BENGONG DI AWAL TAHUN, BIKIN PERUT ANJLOK SAMBIL KETAWA NONTON FILM BULLET TRAIN

Tahun baru kalian belum punya resolusi? Nonton film biasanya jadi pilihan inspirasi. Nah, tahun 2022 kemarin ada film yang unik banget untuk dibilang crime—sekaligus cringe untuk kondisi-kondisi di luar nalarnya. Film berjudul Bullet Train itu menggabungkan kekejaman dengan kekocakan sekaligus looh!

title

FROYONION.COM - Setiap tahun baru datang, seseorang sudah siap-siap dengan resolusinya. Generasi quarter life crisis memang begitu. Anak-anak muda yang kebanyakan adalah Gen Z ternyata lebih banyak memperoleh tuntutan di masa modern ini loh!

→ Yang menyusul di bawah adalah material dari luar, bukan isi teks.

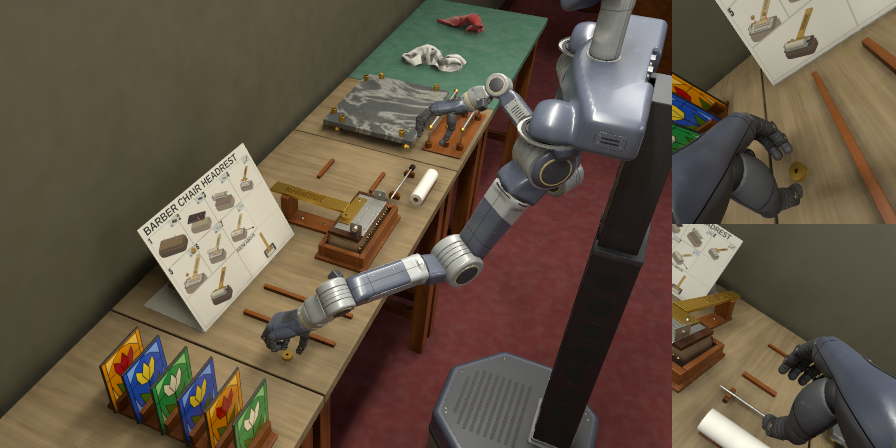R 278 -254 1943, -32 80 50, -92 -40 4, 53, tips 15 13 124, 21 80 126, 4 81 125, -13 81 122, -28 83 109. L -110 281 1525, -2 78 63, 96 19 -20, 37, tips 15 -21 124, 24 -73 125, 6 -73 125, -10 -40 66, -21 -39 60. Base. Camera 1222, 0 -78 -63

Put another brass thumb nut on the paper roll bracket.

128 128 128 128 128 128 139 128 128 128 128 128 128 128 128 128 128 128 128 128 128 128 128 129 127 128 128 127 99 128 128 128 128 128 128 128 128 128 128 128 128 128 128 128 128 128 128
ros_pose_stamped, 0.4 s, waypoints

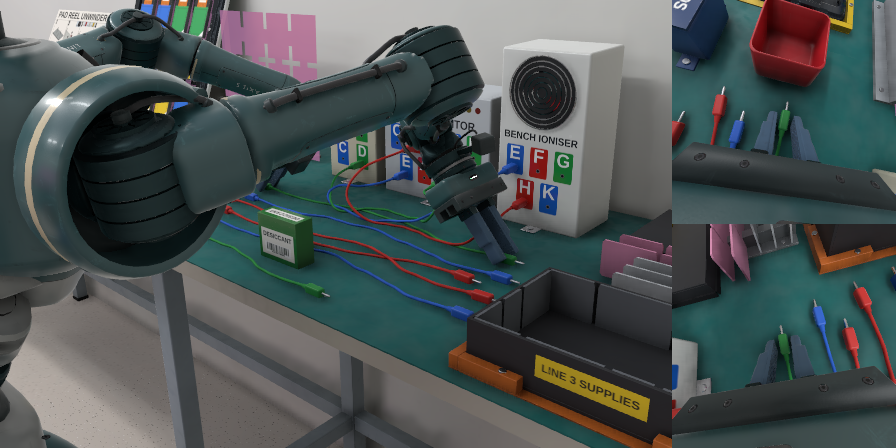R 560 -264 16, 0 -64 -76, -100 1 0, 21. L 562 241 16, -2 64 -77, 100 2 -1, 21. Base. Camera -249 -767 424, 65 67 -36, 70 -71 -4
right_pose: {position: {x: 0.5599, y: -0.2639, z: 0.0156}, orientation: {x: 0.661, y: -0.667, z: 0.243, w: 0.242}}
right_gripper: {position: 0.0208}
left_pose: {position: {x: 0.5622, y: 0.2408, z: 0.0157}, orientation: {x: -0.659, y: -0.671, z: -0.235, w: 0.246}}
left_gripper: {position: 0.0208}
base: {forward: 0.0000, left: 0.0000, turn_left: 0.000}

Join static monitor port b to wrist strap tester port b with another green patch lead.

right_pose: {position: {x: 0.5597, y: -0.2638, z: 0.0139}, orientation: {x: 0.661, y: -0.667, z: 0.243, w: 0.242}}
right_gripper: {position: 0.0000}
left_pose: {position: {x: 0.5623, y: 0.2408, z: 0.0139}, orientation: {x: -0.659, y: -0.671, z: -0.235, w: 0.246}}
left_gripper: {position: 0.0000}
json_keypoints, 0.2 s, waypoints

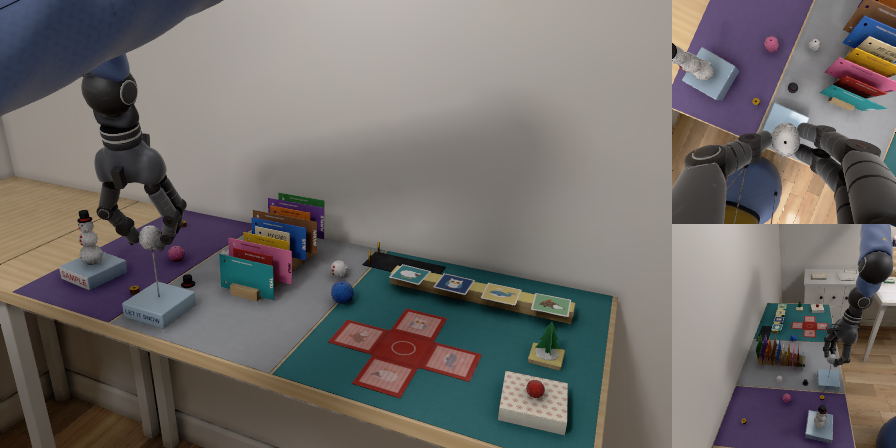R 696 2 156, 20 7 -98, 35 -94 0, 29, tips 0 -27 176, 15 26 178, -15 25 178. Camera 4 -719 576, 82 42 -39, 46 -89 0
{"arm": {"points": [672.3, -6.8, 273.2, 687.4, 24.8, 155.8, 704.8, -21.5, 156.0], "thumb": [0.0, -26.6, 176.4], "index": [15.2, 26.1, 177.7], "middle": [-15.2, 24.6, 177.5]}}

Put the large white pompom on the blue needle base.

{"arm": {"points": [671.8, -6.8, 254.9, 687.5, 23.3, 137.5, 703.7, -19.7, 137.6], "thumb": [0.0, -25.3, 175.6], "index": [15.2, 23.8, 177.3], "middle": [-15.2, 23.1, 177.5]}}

Gimana tidak, mereka bekerja dari awal sudah dengan tujuan terstruktur, harus punya rumah, mobil, tabungan minimal dua digit, sampai asuransi juga harus punya. Hal-hal begini sering muncul di film-film juga loh!

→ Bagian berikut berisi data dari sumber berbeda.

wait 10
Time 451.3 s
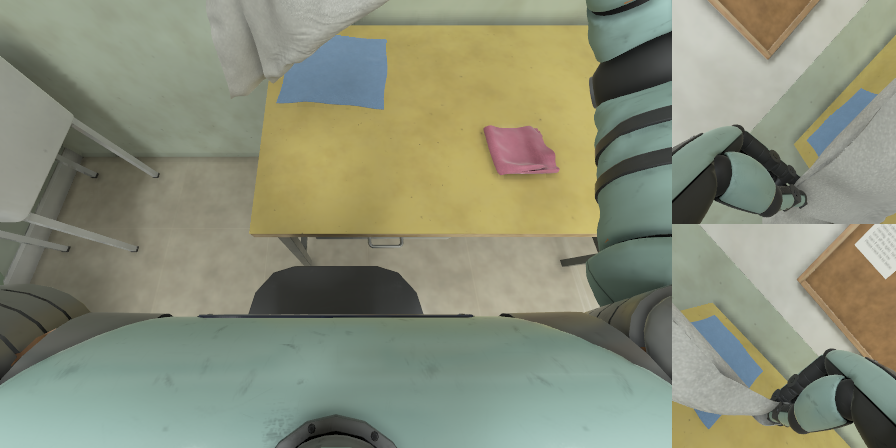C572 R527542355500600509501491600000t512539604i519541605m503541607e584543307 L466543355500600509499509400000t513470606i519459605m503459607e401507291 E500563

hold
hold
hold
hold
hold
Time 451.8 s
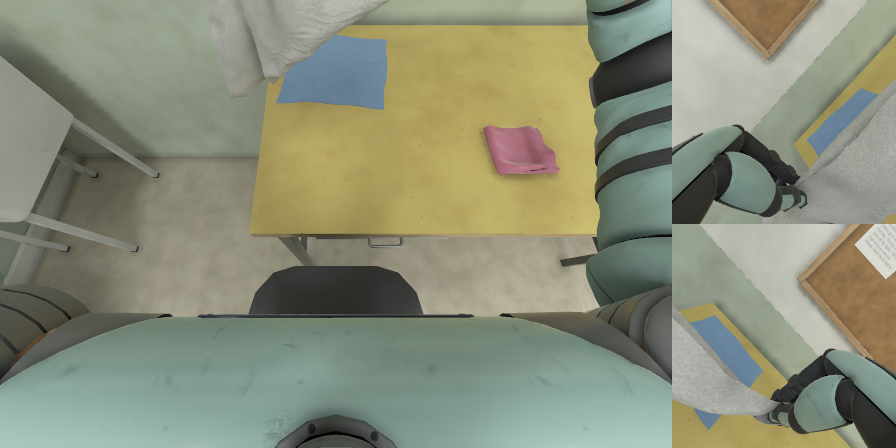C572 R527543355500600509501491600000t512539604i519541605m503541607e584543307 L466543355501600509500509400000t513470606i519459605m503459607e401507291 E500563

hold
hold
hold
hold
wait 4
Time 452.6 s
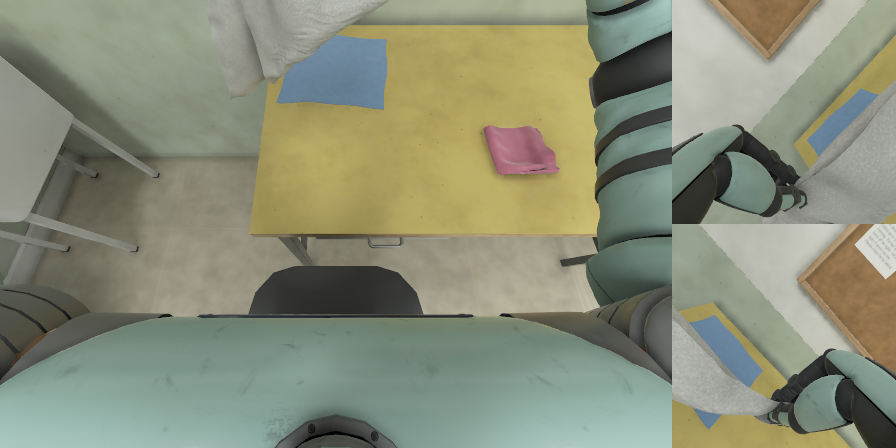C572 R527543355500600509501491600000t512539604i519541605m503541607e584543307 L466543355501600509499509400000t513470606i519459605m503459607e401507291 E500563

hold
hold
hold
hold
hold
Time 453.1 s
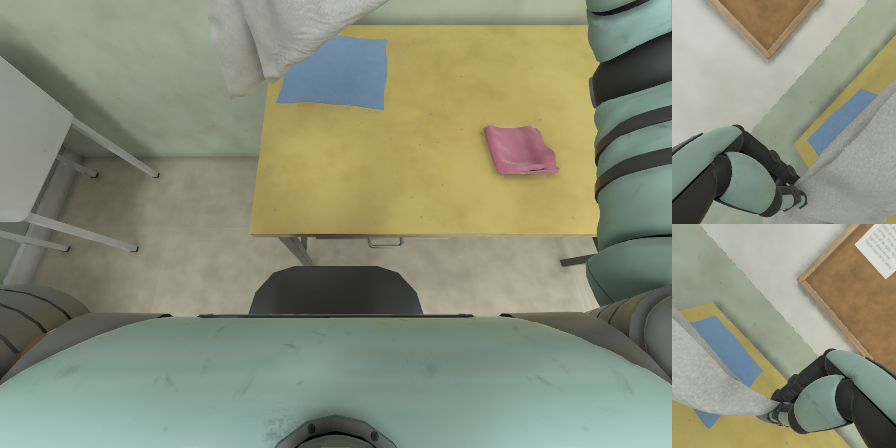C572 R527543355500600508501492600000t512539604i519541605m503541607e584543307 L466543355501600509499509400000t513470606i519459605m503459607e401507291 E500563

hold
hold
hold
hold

Maksudnya sih, ilm itu ingin merekam sebuah fenomena yang melibatkan generasi terkini, yang pastinya lebih banyak menyukai sinematografi yang sesuai jiwanya. Baju yang mewah, gawai yang paling canggih, sampai kepemilikan atas suatu barang padahal rambut belum beruban. Kalau kita tengok film Dilan, kita bisa sedikit tahu pada masa tahun 1990-an nyatanya anak-anak muda tidak diguyur oleh harapan-harapan atas kepemilikan suatu harta.

Film Dilan mengajak kita untuk menikmati masa muda sebagaimana adanya. Nah, beda kan kalau dibandingkan dengan anak-anak muda zaman sekarang. Seolah gaung, sukses harus diperoleh di usia 20-an, maka dari masa remaja ia sudah harus bekerja keras (dan kreatif kalau punya kelebihan skill tertentu). Pada usia 25-a mereka sudah ‘dipaksa’ mampu mengerjakan tanggung jawab yang umumnya baru dikerjakan oleh orang-orang yang lebih dewasa.

Segala tekanan itu tentu membuat orang stres bukan? Hidup cuma sekali tapi pikiran tertekannya sepanjang hari? Film Bullet Train ingin memutar-balikkan semua itu dengan melakukan kekejaman. Seolah menggabungkan unsur romantis dalam Dilan, Brad Pitt selaku tokoh utama memiliki karakter arbitrer (suka-suka dia) sepanjang film. Mirip Dilan? Dalam prilaku spontannya malah lebih-lebih, egois iya, tapi tujuannya masih mulia (dari sudut pandang dirinya sendiri).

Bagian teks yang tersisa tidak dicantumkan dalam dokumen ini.